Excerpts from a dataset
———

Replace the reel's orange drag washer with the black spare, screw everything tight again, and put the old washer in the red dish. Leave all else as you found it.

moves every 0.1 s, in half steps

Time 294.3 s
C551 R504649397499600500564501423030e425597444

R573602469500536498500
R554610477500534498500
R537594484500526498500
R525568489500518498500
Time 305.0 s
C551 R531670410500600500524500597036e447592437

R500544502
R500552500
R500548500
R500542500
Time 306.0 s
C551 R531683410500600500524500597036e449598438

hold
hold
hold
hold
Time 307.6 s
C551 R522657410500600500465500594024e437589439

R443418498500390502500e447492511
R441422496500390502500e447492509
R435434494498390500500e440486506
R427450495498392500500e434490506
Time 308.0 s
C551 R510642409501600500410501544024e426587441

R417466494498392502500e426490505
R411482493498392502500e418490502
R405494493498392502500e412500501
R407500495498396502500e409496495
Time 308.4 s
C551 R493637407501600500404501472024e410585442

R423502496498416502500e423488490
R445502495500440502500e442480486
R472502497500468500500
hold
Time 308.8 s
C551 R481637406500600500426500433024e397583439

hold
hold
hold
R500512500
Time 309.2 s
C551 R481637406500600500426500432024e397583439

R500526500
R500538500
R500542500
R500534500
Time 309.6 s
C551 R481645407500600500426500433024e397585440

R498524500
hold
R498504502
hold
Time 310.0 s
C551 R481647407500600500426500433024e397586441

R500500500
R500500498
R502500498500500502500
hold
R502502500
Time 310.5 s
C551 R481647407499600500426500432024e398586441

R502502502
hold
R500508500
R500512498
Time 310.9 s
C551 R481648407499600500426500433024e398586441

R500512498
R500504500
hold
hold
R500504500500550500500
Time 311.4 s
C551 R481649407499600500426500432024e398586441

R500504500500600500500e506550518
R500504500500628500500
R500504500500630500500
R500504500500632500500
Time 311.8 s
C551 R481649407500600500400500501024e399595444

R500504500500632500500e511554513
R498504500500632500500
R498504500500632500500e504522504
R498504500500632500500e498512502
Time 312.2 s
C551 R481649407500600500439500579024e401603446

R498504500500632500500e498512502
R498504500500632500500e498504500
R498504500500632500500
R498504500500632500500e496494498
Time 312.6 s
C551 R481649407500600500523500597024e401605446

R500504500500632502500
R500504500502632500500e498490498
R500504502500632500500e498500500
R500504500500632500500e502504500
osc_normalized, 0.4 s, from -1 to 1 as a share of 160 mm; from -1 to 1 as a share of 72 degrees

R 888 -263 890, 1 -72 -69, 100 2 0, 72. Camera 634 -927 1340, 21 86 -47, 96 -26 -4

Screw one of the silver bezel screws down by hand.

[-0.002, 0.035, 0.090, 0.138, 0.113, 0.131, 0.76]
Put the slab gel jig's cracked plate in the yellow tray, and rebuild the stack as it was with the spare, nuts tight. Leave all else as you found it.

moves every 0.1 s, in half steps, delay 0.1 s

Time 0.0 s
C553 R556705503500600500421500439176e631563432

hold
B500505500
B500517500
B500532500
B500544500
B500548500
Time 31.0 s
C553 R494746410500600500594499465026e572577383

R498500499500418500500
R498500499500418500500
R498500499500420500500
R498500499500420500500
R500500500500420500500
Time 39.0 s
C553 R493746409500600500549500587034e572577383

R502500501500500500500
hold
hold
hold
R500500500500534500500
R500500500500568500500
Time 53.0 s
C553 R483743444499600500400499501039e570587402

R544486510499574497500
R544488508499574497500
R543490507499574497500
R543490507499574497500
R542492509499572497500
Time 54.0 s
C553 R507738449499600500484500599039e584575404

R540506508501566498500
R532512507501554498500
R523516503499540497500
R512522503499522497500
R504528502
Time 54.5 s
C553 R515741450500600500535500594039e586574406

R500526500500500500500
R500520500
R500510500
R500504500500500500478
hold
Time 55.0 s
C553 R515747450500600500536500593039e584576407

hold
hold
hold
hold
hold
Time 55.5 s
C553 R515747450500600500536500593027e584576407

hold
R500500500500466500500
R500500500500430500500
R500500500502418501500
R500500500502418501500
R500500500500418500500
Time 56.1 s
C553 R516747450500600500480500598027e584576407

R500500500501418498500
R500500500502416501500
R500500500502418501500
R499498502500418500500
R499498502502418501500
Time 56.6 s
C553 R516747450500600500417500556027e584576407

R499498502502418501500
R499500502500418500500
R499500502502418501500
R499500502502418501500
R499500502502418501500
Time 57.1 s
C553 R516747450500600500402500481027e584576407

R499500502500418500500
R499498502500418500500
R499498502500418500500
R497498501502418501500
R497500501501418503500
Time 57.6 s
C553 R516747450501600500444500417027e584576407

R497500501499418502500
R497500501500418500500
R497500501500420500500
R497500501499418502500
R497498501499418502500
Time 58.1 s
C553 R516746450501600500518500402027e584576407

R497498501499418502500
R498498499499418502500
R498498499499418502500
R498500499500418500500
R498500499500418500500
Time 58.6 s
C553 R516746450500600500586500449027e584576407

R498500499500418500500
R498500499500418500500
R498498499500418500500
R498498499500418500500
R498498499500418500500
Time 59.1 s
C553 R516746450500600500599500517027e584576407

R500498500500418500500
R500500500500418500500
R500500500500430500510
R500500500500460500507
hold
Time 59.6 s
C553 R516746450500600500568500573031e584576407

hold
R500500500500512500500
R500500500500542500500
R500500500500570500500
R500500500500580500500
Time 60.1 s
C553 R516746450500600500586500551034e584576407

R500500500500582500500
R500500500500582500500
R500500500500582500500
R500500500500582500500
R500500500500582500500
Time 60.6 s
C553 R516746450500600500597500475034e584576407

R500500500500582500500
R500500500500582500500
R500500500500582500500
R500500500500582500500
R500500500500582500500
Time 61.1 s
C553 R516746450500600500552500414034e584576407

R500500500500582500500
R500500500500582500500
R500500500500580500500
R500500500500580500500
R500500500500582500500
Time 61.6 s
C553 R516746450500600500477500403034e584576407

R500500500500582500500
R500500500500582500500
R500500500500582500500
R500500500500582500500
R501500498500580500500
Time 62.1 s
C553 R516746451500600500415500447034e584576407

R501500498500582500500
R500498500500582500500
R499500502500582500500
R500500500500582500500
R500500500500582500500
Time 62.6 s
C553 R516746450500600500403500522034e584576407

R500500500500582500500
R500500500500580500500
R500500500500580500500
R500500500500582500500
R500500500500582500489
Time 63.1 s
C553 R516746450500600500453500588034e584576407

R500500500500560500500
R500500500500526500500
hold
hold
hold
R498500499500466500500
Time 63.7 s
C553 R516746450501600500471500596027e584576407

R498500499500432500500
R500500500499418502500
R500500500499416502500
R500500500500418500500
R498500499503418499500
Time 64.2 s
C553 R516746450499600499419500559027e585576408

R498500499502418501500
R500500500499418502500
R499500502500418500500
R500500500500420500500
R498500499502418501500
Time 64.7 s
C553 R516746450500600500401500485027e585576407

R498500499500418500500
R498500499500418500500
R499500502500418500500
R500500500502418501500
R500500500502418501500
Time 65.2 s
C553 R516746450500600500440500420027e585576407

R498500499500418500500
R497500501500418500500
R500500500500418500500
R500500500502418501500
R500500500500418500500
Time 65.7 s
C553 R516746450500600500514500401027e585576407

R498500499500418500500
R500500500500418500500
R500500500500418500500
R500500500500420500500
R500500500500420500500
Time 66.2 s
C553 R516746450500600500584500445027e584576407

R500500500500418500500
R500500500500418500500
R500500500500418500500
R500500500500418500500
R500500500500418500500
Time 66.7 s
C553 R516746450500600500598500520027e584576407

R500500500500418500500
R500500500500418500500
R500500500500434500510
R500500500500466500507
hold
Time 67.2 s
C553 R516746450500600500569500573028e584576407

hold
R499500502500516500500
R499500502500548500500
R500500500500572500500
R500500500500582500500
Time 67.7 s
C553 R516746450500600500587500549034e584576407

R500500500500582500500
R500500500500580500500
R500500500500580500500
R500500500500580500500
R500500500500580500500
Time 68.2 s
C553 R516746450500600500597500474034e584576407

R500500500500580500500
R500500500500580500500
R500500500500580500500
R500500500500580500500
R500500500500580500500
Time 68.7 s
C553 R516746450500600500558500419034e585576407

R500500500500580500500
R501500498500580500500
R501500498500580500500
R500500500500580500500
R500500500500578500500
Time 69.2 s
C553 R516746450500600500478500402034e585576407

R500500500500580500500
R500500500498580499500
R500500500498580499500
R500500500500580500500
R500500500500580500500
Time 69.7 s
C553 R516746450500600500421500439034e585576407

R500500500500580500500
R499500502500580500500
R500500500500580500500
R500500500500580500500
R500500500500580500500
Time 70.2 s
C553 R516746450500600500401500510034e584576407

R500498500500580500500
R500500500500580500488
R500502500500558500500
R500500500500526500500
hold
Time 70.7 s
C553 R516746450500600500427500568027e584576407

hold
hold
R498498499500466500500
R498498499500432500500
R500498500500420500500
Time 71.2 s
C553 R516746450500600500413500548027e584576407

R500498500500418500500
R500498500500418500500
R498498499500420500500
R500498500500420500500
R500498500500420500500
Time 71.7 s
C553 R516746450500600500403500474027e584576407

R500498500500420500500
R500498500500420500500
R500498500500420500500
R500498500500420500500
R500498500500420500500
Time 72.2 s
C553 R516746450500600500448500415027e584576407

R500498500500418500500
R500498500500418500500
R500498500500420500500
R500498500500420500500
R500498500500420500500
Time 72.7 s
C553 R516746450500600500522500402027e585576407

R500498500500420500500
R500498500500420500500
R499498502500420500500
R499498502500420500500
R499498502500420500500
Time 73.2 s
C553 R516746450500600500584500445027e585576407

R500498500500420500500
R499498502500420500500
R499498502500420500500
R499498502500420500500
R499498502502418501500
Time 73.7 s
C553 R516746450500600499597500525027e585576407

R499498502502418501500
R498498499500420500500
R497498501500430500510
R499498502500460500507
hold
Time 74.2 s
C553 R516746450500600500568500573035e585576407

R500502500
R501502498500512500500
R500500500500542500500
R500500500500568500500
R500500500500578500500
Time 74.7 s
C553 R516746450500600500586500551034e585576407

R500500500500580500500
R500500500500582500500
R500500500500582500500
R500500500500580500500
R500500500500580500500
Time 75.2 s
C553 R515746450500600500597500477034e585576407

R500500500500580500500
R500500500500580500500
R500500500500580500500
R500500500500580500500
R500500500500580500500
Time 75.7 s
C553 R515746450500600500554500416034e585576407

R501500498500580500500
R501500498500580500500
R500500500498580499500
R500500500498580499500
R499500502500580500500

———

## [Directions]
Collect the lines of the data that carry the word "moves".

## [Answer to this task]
moves every 0.1 s, in half steps
moves every 0.1 s, in half steps, delay 0.1 s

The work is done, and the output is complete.